The industry downturn has clearly affected Las Vegas Sands, as it has invested approximately $13 billion in Macao since 2002.

Because of the Macao downturn, Las Vegas Sands’ revenue peaked in 2014 at $14.58 billion, but declined over the next two years.

In 2016, revenue fell to $11.41 billion. From 2014-2016, the company’s earnings-per-share fell 40%.

Growth Prospects

The past two years have been painful for Las Vegas Sands.

The good news is, Macao finally saw a recovery in the first quarter. Adjusted property EBITDA rose 20.5% year over year.

LVS Macao

Source: Q1 Earnings Presentation, page 10

This resulted in an increase of Las Vegas Sands’ total revenue of 14%, $3.11 billion. Diluted earnings-per-share increased 50% from the same quarter last year, to $0.60 per share. One of the contributors was a return to double-digit growth in the lucrative, high-margin mass-market segment.

There is hope for a sustained recovery. Not only has overall Macao gaming activity returned to growth in 2017, but Las Vegas Sands’ most recent addition to its Cotai Strip portfolio—The Parisian Macao—is ramping up.

The Parisian Macao was a $2.9 billion development, with more than 2,700 hotel rooms and over 200 plaza suites. The Parisian Macao had its grand opening on September 13, 2016. In the first quarter of 2017, it generated $82 million of EBITDA.

LVS Parisian

Source: Q1 Earnings Presentation, page 17

Thanks to the recovery in Macao gaming activity in early 2017, and the opening of the Parisian Macao, things were looking up in 2017 for Macao—and by extension Las Vegas Sands. That is, until the Macao government announced a new ATM rule on May 8.

Under the new rule, anyone holding UnionPay ATM cards will have to present identification cards and undergo a facial recognition scan, before they can withdraw money from the ATMs.

The jury is still out as to how this will affect gaming activity in Macao. It could be just a short-term impediment. Nevertheless, it could suppress use of ATMs by gamblers, which Las Vegas Sands does not need during an already-fragile time for Macao.

Dividend Analysis

Las Vegas Sands aggressively raised its dividend over the past several years. Dividend growth averaged 24% per year, since 2012.

The company also allocated significant resources to buying back stock. All told, Las Vegas Sands returned $16.4 billion to shareholders in combined cash returns since 2012.

LVS Capital

Source: Q1 Earnings Presentation, page 7

The question is, did Las Vegas Sands raise its dividend too much?

There are two major concerns regarding the sustainability of Las Vegas Sands’ dividend.
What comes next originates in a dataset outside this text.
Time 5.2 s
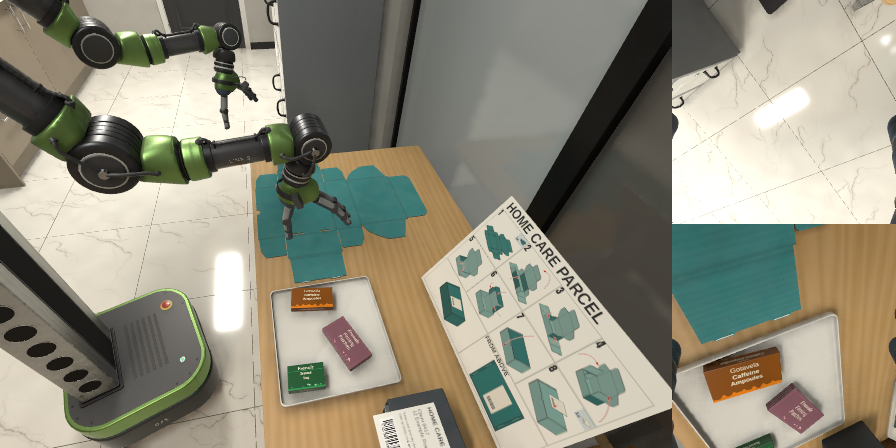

First, the company is not currently earning enough profit to cover the dividend payout.

2016 was the second year in a row in which earnings-per-share fell below declared dividends. Las Vegas Sands declared dividends of $2.88 per share, but earnings-per-share were just $2.10 per share.
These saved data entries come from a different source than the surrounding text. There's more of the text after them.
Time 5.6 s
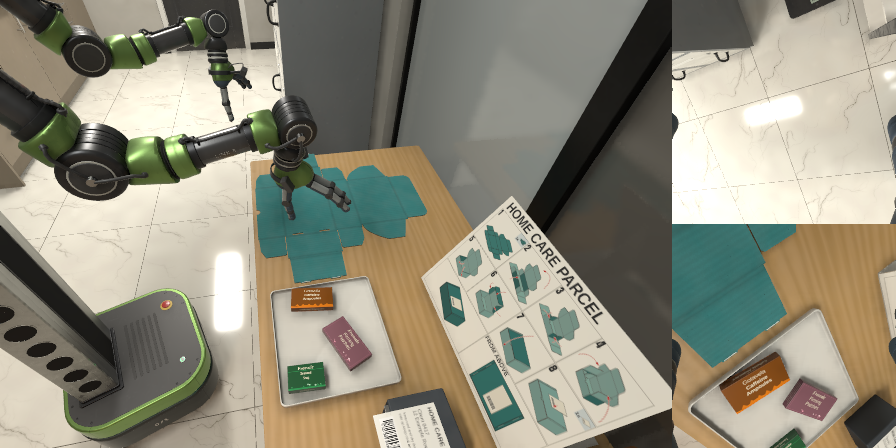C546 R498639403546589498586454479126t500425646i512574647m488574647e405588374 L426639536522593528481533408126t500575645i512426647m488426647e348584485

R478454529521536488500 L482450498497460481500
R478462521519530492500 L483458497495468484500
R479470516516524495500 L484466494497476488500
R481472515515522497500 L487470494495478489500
This represented a payout ratio of 137%. A payout ratio exceeding 100% is unsustainable over the long-term.

And, even though Las Vegas Sands’ revenue and earnings recovered significantly in the first quarter, earnings-per-share still did not cover the quarterly dividend rate. Consequently, further recovery is needed before the company’s dividend is sustainable.

The second red flag concerning the dividend is that Las Vegas Sands has a high level of debt. At the end of last quarter, Las Vegas Sands held $9.91 billion of debt, with a cash balance of $1.97 billion.

Over the past two years, Las Vegas Sands’ free cash flow has not covered its dividend. The company has filled the shortfall by issuing debt and using existing cash on hand, but this cannot continue indefinitely.

As a result, if 2017 is another year of falling earnings-per-share, Las Vegas Sands may have a difficult decision to make in 2018 regarding its dividend.

Final Thoughts

Las Vegas Sands’ fortunes rely heavily on Macao. Some progress in Macao has been made in 2017, but just when it appeared to be gaining traction, the new ATM rule dealt another blow to Las Vegas Sands.

If the ATM rule is only a short-term problem, and gaming activity continues to recover, the dividend could survive intact.

However, there is no guarantee of this. As a result, only those investors unafraid to take added risks, should consider wagering on Las Vegas Sands’ 5% dividend yield.